Dois homens foram denunciados pelo MPF (Ministério Público Federal) pelos crimes de tortura e ameaça, cometido contra uma idosa e a filha adolescente, de 13 anos. Todos são indígenas, moradores da Aldeia Ñande Ru Marangatu/Campestre, localizada na região do município de Antônio João, a 320 quilômetros de Campo Grande.
Os crimes ocorreram em 28 de fevereiro de 2022. De acordo com as investigações, os homens promoveram uma sessão de constrangimento público contra as vítimas, em uma escola e na própria aldeia, com uso de violência e ameaça grave.
O irmão de um dos denunciados estava doente e disse ter sonhado que havia sido amaldiçoado com um feitiço realizado pela idosa, conhecida por ser uma antiga rezadora indígena da aldeia.
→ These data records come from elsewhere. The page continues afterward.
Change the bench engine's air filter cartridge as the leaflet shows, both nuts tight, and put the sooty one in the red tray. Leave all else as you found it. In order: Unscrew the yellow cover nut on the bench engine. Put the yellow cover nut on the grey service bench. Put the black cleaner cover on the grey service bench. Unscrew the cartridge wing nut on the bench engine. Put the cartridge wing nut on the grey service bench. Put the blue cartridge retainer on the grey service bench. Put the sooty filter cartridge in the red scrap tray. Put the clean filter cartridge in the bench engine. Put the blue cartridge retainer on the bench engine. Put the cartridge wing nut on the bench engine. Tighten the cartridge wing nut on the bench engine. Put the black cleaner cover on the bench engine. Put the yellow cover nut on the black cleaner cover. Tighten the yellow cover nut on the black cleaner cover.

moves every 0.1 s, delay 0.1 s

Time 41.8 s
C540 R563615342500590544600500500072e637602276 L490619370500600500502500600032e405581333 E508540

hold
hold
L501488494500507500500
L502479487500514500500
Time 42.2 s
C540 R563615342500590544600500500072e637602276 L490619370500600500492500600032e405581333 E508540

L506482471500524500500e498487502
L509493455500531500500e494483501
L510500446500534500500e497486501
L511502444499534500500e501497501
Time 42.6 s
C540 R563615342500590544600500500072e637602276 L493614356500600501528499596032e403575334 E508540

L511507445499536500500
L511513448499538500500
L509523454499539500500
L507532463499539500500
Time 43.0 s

Os denunciados, um deles sendo Capitão da aldeia no período, acompanhados de outros indivíduos ainda não identificados, levaram a idosa e a filha à força até a escola da aldeia e, na frente de outros moradores, colocaram as duas de cócoras e cortaram seus cabelos, sob ameaças de agressão, com o objetivo de fazê-las confessar a realização do “feitiço”. Esses fatos embasaram a denúncia por tortura, com o agravante de terem sido cometidos contra uma adolescente de 13 anos e uma idosa com mais de 60.
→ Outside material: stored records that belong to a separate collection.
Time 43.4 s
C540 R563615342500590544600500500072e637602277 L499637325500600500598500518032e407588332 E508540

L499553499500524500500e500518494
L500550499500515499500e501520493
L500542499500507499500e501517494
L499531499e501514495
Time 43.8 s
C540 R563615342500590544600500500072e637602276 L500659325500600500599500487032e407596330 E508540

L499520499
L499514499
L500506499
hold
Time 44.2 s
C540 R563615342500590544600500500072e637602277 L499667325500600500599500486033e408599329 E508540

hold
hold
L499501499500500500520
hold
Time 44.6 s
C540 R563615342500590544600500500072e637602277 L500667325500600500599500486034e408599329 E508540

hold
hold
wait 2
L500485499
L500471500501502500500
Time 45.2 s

Ao final da sessão de tortura, os indígenas junto com outros indivíduos não identificados, ameaçaram as vítimas alertando que, caso alguém da família dos agressores morresse, elas seriam queimadas vivas, “como bruxas”. Esse segundo fato embasou a denúncia do MPF por ameaça.
Machismo e intolerância religiosa
Os povos indígenas não estão imunes aos efeitos do machismo estrutural e da intolerância religiosa. As comunidades Guarani-Kaiowá também são erigidas sobre uma base patriarcal, em que as mulheres são limitadas a exercer determinadas funções, além de sofrerem com imposição de comportamentos e ameaças constantes de violência.
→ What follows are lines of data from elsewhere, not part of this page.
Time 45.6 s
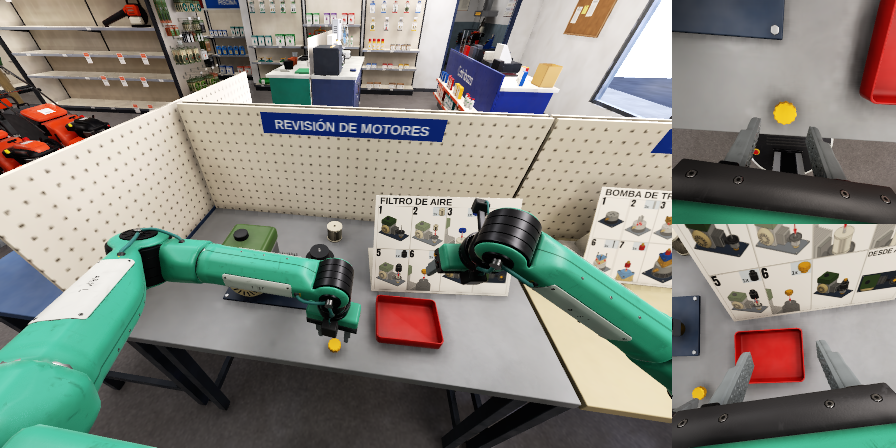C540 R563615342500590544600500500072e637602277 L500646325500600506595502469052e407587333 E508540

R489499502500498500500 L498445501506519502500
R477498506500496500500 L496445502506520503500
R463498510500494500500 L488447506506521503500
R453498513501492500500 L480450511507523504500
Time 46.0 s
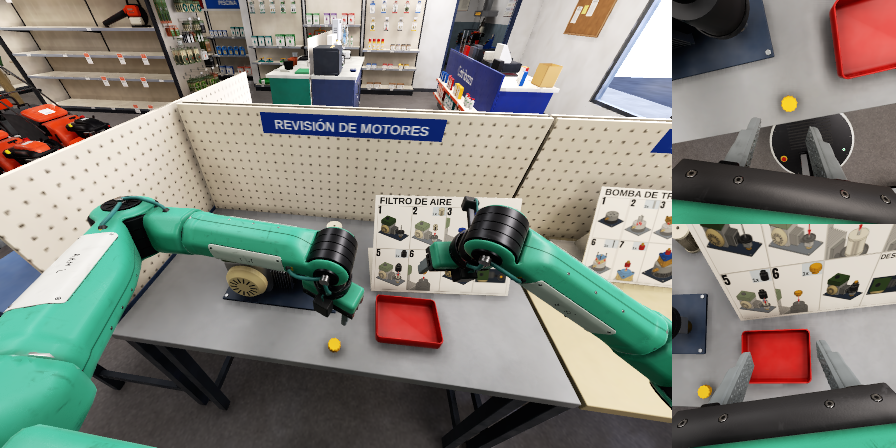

Nesse contexto, o MPF investiga, desde 2021, condutas e acontecimentos em prejuízo das mulheres Guarani-Kaiowá ligados à disputa por liderança de aldeias, violência doméstica e familiar, além de perseguição de cunho místico e religioso. É possível afirmar a existência de perseguição àquelas que exercem função de oração nas aldeias, conhecidas como rezadoras, rezadeiras ou Ñandesy, especificamente por causa do choque entre as religiões não-indígenas, que parte da comunidade leva para dentro das aldeias, e as representações tradicionais do povo autóctone, tratadas com preconceito e taxadas como forma de “bruxaria” ou “feitiçaria”.
Para o MPF, o contexto de grave preconceito contra as formas de exercício religioso e místico tradicional, assim como a crescente violência contra as mulheres Guarani-Kaiowá, permeia os fatos que embasaram a presente denúncia.
Com informações do Ministério Público Federal.